A: At a high level, the answer is parallelism. Spark partitions
(splits up, or shards) the data over many worker machines, and
executes "narrow" transformations in parallel on those machines.

Q: Why is the purpose of Spark's RDD abstraction?

A: Applications describe to Spark the sequence of transformations they
want Spark to apply to the original input in order to produce the
final output. It's convenient in these descriptions for the
application to name some of the stages, much as one names variables in
ordinary programming, and RDDs are a way to do this naming.

Q: What does the paper mean when it says transformations are
lazy operations?

A: Suppose your program calls a transformation function like filter()
or map() on an RDD. What the executing program actually does at that
point is add to a lineage graph that it's building that describes how
to process your data. A call like filter() or map() does *not*
actually filter or map the data when you call it.
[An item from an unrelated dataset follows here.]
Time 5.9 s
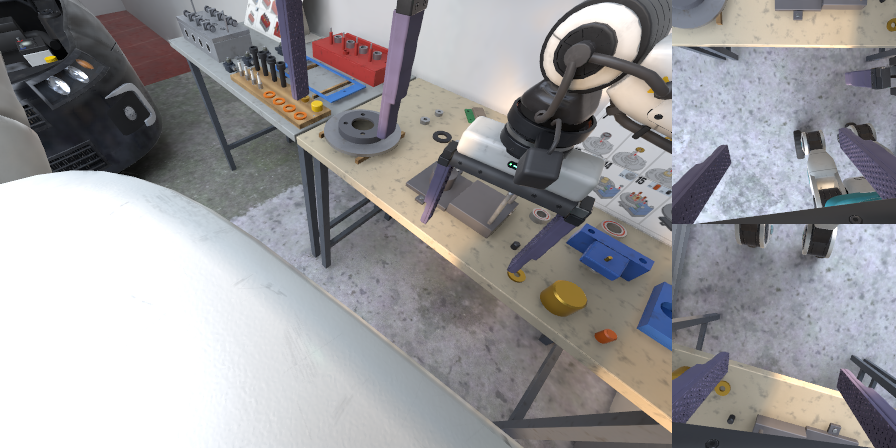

When your program calls an action function like count() or collect(),
at that point Spark analyzes the lineage graph your program has built,
and applies the computation it describes to your data (reads it from
HDFS on a bunch of worker machines, actually does the filtering and
mapping &c). The fact that nothing much happens when you call a
transformation, and work only happens later, is why the paper says
"lazy".

The lazyness helps with performance because Spark gets to know about all
the transformations, the whole lineage graph, before it starts doing any
work. It can analyze the graph to decide things like how to partition
the data over the workers. And, if a worker fails, Spark uses the graph
to help it efficiently reconstruct the data that was lost with the
worker.

Q: Is Spark currently in use in any major applications?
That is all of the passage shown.